Линской Прилук ощетинился дулами мушкетов, жерлами пушек, колючими взглядами ратных людей. Иевлев, весь подавшись вперед, касаясь выпуклым животом каменной кладки, смотрел с огневой позиции в недостроенной башне на неприятельские корабли. Он видел, как головной фрегат со всего хода вдруг остановился, замер. Чуть позади, дав крен на левый борт, стала, будто споткнувшись, яхта. Третий корабль предусмотрительно остался позади. С него из всех орудий левого борта открыли огонь.
С ближнего фрегата ударил пушечный залп, затрещали, как сухие дрова, мушкетные выстрелы. Карбас Животовского, вышедший на «голландский» флаг разведать, что за гости пожаловали, накренясь на один борт и этим прикрываясь от пуль, убегал от шведских кораблей. Порты фрегата опять огрызнулись огнем из своих орудий, мстя за смерть капитана, и Животовскому с его командой пришлось туго. Гребцы взмахивали веслами часто и сильно. Из-за крена грести было очень неудобно. Вдогонку карбасу кинулись две шведских шлюпки с солдатами.

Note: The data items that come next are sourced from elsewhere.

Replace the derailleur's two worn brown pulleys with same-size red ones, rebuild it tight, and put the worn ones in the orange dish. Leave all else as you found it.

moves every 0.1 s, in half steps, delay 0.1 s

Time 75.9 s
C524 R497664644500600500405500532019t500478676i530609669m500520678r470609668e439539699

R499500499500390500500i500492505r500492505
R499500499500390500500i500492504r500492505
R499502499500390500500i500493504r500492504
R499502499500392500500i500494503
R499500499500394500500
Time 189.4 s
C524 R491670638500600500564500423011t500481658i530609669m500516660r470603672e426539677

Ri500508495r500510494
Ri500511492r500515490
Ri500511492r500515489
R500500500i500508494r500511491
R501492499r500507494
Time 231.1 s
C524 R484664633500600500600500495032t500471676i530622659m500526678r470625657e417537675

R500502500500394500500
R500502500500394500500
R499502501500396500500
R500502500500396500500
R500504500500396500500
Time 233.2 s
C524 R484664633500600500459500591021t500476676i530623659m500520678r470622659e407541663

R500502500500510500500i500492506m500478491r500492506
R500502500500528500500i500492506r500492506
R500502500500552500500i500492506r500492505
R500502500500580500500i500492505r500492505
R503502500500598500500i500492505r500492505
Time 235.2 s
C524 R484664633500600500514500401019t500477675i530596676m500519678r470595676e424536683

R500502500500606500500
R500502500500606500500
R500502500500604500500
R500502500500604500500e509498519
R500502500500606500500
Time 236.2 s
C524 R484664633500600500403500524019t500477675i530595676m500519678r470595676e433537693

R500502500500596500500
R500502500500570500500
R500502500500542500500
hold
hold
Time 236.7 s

На берегу стольник обернулся к пушкарям, стоявшим у орудий:
— По кораблям огонь!
Пушкари поднесли к запалам факелы. Мортиры вздрогнули, выплюнули чугунные ядра. Тотчас открыли стрельбу и другие батареи острова.
Шведы настигли карбас Животовского. Команда его растерялась и не смогла сразу отразить огнем наскок: три солдата, писарь и двое работных людей лежали убитыми, мешая развернуться остальным. Шрапнелью были ранены и сержант, и сам Животовский. Шведы, налетев на карбас с двух сторон, вырвали у растерявшихся солдат знамя и барабан и хотели потопить русских. Но солдаты опомнились, взялись за мушкеты. Прогремел нестройный залп.